Las posiciones de algunos de los integrantes del comité, que no son las mayoritarias entre los conservadores europeos ni en el propio Partido Popular, está más alineada con las asociaciones provida estadounidenses, como Heartbeat International. Su portavoz, Andrea Trudden, asegura que el 22 de enero, el aniversario de Wade, es «tan trágica para Estados Unidos como el 11 de septiembre». Su asociación la conmemoró con vigilias y enviando 1,2 millones de cartas de protesta a Obama, «tantas como bebés mueren cada año en Estados Unidos como consecuencia del aborto».

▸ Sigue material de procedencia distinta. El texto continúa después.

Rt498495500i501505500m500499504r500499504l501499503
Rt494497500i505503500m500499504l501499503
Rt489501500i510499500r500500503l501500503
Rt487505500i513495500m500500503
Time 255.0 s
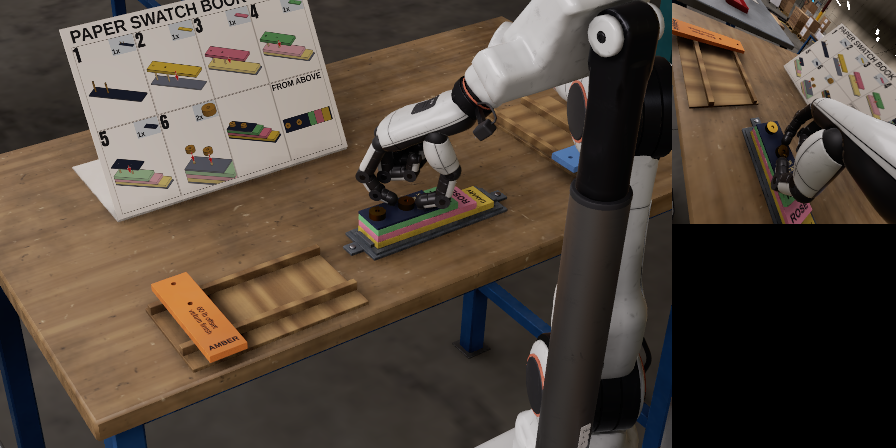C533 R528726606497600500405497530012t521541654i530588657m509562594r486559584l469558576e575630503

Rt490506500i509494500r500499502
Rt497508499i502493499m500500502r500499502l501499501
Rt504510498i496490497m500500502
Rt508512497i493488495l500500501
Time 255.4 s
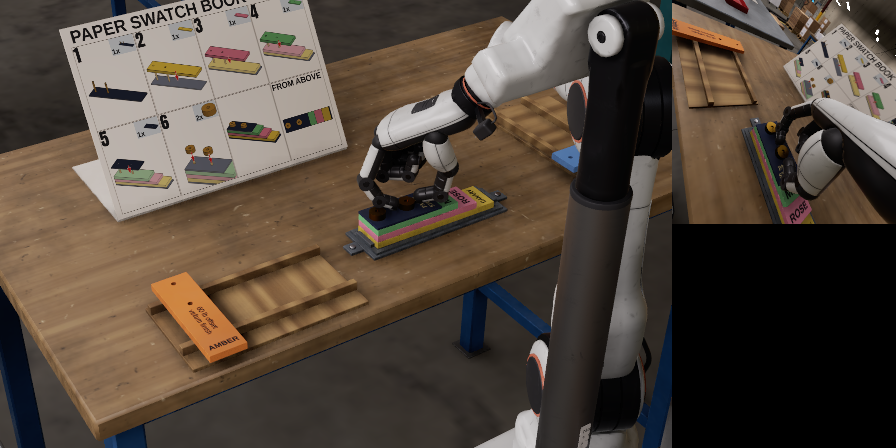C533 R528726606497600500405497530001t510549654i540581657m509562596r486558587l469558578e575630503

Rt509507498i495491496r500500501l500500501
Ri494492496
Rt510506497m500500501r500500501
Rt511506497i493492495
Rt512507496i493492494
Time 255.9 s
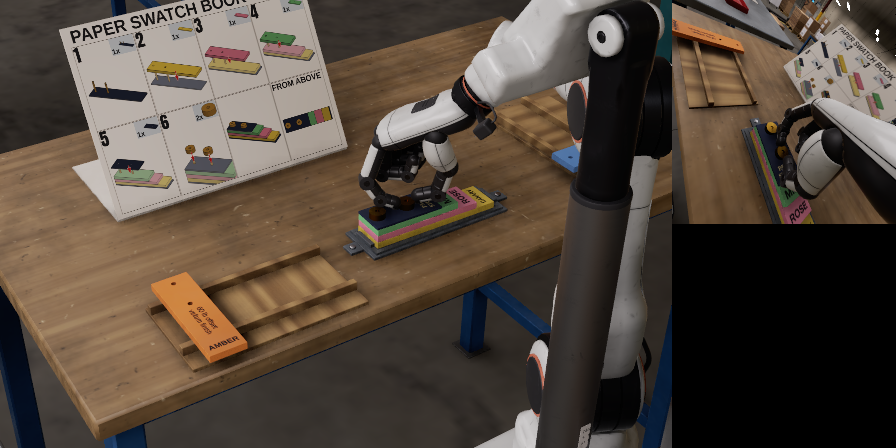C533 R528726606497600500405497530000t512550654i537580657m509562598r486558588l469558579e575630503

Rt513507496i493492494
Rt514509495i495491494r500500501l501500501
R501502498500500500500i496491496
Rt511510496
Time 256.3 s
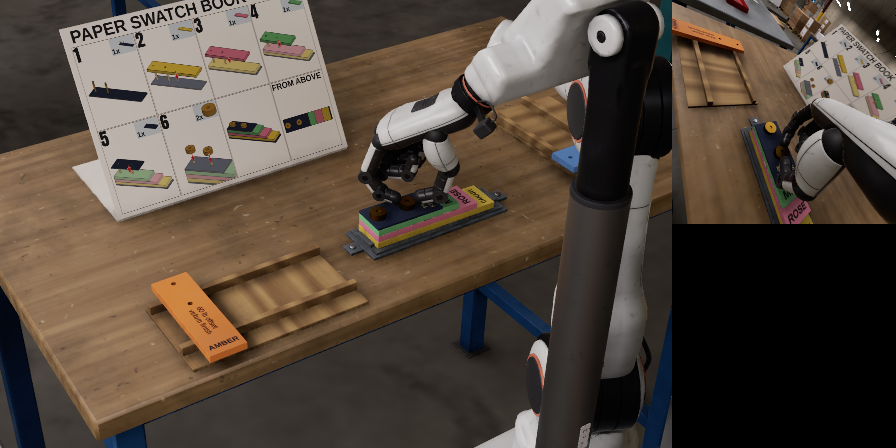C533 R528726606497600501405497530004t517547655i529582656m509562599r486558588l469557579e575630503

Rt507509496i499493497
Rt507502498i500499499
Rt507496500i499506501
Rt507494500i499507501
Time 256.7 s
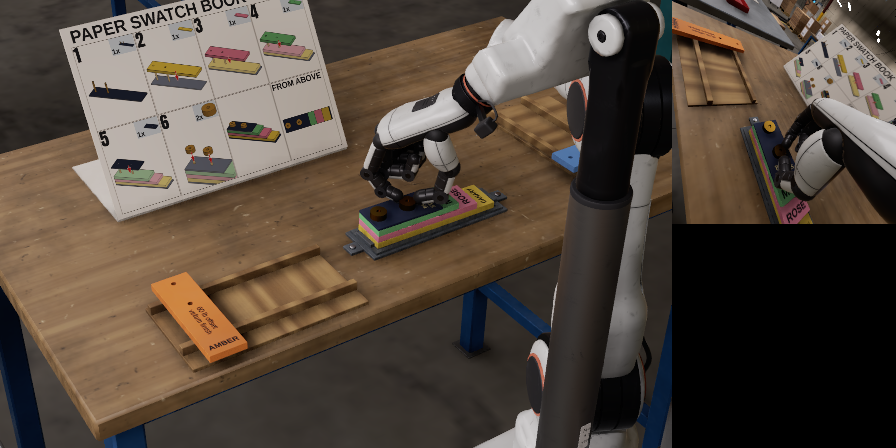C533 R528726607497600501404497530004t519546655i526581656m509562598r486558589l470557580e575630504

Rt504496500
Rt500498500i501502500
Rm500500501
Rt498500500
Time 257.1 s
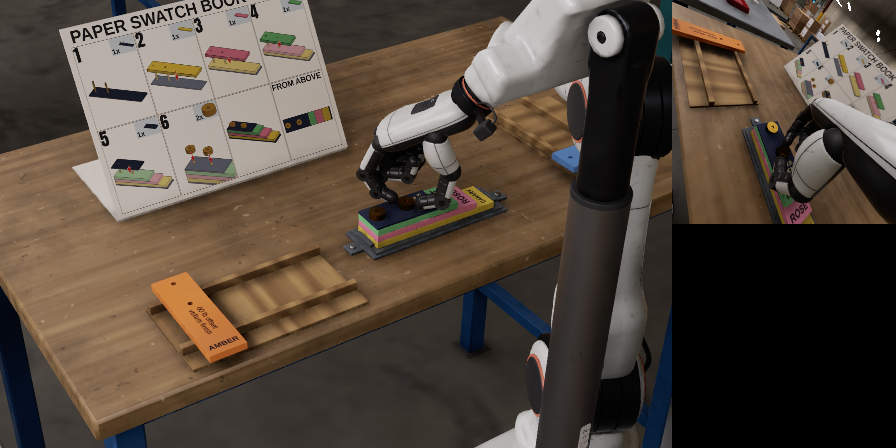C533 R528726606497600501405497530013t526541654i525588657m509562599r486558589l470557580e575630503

En el centro Sister Song, de Atlanta, también trabajan por reducir el número de abortos, solo que desde la acera contraria. Es por eso que a sus miembros, como a casi toda la nueva generación de activistas, no les gusta hablar de «proelección» ni mucho menos de «proaborto», sino que prefieren el término «justicia reproductiva». «Me alucina que se ponga tanto foco y energía en el número de abortos que se practican en lugar de hablar de por qué hay tantos embarazos no deseados. Tenemos que hablar más de los factores económicos, de inmigración, de violencia de género y de educación sexual que llevan a esta situación» explica su directora de comunicación, Dionne Turner. Como todos aquellos que operan en la primera línea de este movimiento, Turner está acostumbrada a recibir «correos electrónicos insultantes de vez en cuando» y a vivir con cierto nivel de acoso por parte de las asociaciones provida. Peor lo tienen los trabajadores de las clínicas abortistas estadounidenses, que conviven a diario con amenazas de muerte y toman precauciones como cambiar sus rutas a menudo, para evitar ataques o posibles atentados como el que acabó con la vida del doctor George Tiller en 2009, al que un activista antiaborto disparó en el ojo mientras acudía a la iglesia con su familia.
El debate es hoy tan poderoso en Estados Unidos que cuesta creer que no siempre fue así. Como recuerda el libro Before Roe versus Wade, de la ganadora del Pulitzer Linda Greenhouse, el movimiento feminista no lo adoptó como una de sus principales demandas hasta 1969, cuando Betty Friedan dio un famoso discurso sobre el tema. Y los líderes religiosos, a excepción de los católicos, tampoco estaban especialmente preocupados por él. Los asesores de Nixon utilizaron la cuestión para acercarse a los católicos, que entonces votaban mayoritariamente por los demócratas. «El movimiento para prohibir el aborto es similar a la campaña para prohibir el alcohol al final del siglo XIX, los dos son asuntos culturales que, si se cultivan bien, galvanizan los votos», asegura Jon O’Brien, presidente de Catholics for Choice, una organización que se opone a su propia jerarquía. A O’Brien, como a tantos otros implicados en el debate, lo que le gustaría es hablar menos del aborto: «Es una tragedia, cuando hay tantos asuntos de los que merece la pena preocuparse, pero nos desgastamos con esta cuestión. El objetivo sería que los cuerpos de las mujeres dejen de ser un campo de batalla moral».
Atrincheradas como están las posiciones, se diría que no hay nadie capaz de cambiar de bando. Pero hay excepciones, la más sonada es la de la propia Jane Roe. En los 90, McCorvey se bautizó como católica, renegó de su lesbianismo (vivió décadas con una mujer, Connie Gonzales) y se hizo antiabortista. Si en su pasada reencarnación montó un negocio vendiendo copias firmadas de la sentencia que la hizo famosa, ahora sigue viviendo de ser Jane Roe: cobra 1.000 dólares por entrevista y aparece como conferenciante estrella en convenciones conservadoras. Una biografía, sin duda, que se ha ganado con creces el subtítulo Only in America.